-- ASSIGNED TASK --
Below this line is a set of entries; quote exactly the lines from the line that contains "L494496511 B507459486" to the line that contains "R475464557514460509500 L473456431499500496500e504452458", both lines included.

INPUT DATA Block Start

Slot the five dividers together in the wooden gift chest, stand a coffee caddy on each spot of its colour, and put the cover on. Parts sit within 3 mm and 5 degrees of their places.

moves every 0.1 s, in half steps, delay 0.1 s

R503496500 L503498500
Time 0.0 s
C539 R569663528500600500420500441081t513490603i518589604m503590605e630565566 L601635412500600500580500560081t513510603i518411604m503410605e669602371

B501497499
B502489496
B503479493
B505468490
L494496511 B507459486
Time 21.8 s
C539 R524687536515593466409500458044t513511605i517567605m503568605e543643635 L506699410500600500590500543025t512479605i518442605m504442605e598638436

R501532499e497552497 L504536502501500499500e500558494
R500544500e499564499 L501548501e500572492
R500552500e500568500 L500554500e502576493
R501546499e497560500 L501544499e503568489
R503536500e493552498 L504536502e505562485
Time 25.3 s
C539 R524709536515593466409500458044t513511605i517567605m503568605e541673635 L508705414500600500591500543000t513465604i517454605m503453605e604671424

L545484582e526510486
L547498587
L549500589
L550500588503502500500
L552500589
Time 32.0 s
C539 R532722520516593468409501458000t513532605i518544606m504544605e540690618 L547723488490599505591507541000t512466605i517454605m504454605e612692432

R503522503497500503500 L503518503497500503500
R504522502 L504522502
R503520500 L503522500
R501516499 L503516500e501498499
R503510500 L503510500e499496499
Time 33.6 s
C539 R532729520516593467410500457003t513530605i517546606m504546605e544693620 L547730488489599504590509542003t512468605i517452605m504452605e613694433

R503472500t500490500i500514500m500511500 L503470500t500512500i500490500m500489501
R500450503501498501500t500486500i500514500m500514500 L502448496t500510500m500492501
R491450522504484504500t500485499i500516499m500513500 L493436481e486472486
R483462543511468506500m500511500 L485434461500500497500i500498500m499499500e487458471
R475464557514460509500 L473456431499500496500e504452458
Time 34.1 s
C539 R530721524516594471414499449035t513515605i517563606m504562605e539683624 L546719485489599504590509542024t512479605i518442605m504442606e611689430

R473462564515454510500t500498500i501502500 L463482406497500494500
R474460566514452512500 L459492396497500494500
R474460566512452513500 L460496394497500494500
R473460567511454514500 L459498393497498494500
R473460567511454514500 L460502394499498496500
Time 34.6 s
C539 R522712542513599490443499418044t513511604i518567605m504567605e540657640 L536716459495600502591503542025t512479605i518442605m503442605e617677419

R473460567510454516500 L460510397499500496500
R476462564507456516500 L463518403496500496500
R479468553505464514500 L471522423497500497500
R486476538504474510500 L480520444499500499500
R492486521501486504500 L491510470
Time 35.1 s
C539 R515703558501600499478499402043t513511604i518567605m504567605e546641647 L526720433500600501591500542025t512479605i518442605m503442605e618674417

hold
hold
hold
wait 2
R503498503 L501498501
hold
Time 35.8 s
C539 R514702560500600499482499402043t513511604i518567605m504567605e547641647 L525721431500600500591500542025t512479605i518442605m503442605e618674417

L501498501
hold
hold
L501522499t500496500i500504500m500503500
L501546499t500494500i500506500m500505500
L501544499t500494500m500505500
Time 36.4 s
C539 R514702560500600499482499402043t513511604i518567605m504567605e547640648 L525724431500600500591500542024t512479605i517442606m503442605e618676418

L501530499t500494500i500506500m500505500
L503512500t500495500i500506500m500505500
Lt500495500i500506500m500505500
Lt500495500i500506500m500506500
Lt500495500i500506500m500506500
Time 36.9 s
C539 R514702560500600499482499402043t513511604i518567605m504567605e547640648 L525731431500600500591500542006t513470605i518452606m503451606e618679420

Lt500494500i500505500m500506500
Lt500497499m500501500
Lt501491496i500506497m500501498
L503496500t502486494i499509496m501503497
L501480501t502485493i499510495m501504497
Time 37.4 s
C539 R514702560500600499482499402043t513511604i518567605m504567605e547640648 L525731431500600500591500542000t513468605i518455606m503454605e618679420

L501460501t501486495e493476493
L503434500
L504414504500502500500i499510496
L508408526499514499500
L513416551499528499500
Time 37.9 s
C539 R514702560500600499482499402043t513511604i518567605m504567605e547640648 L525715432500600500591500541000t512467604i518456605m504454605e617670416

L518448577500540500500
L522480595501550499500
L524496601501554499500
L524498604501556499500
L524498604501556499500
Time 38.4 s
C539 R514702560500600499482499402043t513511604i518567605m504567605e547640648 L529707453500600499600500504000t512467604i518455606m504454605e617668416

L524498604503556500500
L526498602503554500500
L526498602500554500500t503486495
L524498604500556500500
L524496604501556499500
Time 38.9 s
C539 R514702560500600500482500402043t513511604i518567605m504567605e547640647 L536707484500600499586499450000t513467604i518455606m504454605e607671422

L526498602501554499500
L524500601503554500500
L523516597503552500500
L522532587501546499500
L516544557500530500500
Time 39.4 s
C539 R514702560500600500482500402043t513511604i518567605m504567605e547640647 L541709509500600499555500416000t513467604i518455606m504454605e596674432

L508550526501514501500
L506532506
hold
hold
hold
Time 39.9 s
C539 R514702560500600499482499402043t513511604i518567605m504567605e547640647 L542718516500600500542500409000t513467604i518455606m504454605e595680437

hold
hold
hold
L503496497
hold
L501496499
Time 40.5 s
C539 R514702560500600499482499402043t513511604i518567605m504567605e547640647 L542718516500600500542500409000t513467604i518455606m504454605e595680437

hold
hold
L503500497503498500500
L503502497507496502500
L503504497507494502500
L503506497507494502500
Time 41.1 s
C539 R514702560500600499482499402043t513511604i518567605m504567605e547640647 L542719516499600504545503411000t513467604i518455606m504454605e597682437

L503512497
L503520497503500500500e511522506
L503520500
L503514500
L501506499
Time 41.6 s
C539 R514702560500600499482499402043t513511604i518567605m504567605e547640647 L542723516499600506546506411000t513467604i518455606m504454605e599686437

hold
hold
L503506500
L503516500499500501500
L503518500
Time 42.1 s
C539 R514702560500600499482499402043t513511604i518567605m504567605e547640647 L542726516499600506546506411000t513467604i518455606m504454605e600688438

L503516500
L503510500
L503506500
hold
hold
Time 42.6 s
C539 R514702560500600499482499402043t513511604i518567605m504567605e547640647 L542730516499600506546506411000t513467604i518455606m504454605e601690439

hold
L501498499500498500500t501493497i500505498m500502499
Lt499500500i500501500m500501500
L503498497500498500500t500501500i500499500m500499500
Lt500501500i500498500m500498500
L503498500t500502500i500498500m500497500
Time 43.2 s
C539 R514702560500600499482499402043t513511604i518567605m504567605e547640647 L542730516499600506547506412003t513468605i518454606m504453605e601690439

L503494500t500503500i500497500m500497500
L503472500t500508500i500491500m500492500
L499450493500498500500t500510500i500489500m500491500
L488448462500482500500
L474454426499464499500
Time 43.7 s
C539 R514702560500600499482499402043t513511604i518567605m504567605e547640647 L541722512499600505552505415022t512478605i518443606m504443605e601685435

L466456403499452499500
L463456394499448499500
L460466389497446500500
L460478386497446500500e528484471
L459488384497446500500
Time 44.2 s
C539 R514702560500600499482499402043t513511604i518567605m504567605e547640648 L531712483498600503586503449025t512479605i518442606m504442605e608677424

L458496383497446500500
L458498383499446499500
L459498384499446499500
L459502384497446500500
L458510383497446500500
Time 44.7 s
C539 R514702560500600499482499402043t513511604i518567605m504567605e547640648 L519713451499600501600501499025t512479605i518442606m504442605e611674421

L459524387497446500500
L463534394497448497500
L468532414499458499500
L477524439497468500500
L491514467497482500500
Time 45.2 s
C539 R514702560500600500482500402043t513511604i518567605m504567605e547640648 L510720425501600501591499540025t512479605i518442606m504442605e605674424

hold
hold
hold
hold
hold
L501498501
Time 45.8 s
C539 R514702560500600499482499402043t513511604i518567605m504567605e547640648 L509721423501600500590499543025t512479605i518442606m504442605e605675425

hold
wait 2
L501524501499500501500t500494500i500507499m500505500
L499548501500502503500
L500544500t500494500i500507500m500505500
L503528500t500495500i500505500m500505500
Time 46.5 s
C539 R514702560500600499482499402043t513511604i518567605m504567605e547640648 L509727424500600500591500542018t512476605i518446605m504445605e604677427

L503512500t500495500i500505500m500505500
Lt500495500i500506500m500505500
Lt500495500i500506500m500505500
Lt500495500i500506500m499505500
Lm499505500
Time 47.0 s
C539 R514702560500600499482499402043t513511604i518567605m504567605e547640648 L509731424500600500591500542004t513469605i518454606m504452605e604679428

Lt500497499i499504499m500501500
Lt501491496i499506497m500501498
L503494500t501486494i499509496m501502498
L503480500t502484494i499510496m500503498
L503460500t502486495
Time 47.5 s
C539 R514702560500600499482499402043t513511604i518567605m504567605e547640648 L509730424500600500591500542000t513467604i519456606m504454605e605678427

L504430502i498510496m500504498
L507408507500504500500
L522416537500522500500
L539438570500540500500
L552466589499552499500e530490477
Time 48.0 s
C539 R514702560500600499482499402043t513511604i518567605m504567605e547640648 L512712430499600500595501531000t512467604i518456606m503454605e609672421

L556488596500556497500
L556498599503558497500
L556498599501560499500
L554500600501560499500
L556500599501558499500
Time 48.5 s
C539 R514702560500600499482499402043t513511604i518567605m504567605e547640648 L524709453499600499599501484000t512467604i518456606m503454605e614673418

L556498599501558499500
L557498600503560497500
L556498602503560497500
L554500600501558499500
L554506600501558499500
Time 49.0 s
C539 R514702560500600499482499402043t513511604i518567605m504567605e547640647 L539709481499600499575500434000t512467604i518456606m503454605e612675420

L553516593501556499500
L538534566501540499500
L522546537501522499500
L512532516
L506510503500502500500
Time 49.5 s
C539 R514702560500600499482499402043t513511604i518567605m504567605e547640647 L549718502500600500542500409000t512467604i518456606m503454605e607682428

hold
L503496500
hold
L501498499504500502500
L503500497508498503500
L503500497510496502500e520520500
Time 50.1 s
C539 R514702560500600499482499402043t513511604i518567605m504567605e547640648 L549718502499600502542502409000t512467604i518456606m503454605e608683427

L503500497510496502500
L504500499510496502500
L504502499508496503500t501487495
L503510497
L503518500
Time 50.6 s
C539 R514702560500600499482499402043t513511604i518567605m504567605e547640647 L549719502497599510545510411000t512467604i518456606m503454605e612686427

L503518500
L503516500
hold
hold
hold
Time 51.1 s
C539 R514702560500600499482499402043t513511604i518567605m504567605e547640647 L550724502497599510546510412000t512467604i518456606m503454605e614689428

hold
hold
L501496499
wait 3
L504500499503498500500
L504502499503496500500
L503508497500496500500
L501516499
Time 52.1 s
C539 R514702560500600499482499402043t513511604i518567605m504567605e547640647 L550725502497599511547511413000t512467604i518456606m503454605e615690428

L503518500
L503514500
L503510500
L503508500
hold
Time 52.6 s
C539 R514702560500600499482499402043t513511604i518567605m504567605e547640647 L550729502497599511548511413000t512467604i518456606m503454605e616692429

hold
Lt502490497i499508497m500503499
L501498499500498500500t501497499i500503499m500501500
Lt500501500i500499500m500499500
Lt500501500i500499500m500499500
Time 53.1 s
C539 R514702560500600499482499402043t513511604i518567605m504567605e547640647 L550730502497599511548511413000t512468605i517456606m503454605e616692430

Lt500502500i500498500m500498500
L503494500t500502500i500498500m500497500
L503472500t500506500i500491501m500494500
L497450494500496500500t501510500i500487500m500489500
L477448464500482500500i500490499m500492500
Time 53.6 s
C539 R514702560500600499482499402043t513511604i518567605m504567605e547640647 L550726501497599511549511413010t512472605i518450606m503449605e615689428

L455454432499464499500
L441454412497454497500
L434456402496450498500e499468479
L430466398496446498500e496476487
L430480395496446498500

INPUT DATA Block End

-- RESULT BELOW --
L494496511 B507459486
Time 21.8 s
C539 R524687536515593466409500458044t513511605i517567605m503568605e543643635 L506699410500600500590500543025t512479605i518442605m504442605e598638436

R501532499e497552497 L504536502501500499500e500558494
R500544500e499564499 L501548501e500572492
R500552500e500568500 L500554500e502576493
R501546499e497560500 L501544499e503568489
R503536500e493552498 L504536502e505562485
Time 25.3 s
C539 R524709536515593466409500458044t513511605i517567605m503568605e541673635 L508705414500600500591500543000t513465604i517454605m503453605e604671424

L545484582e526510486
L547498587
L549500589
L550500588503502500500
L552500589
Time 32.0 s
C539 R532722520516593468409501458000t513532605i518544606m504544605e540690618 L547723488490599505591507541000t512466605i517454605m504454605e612692432

R503522503497500503500 L503518503497500503500
R504522502 L504522502
R503520500 L503522500
R501516499 L503516500e501498499
R503510500 L503510500e499496499
Time 33.6 s
C539 R532729520516593467410500457003t513530605i517546606m504546605e544693620 L547730488489599504590509542003t512468605i517452605m504452605e613694433

R503472500t500490500i500514500m500511500 L503470500t500512500i500490500m500489501
R500450503501498501500t500486500i500514500m500514500 L502448496t500510500m500492501
R491450522504484504500t500485499i500516499m500513500 L493436481e486472486
R483462543511468506500m500511500 L485434461500500497500i500498500m499499500e487458471
R475464557514460509500 L473456431499500496500e504452458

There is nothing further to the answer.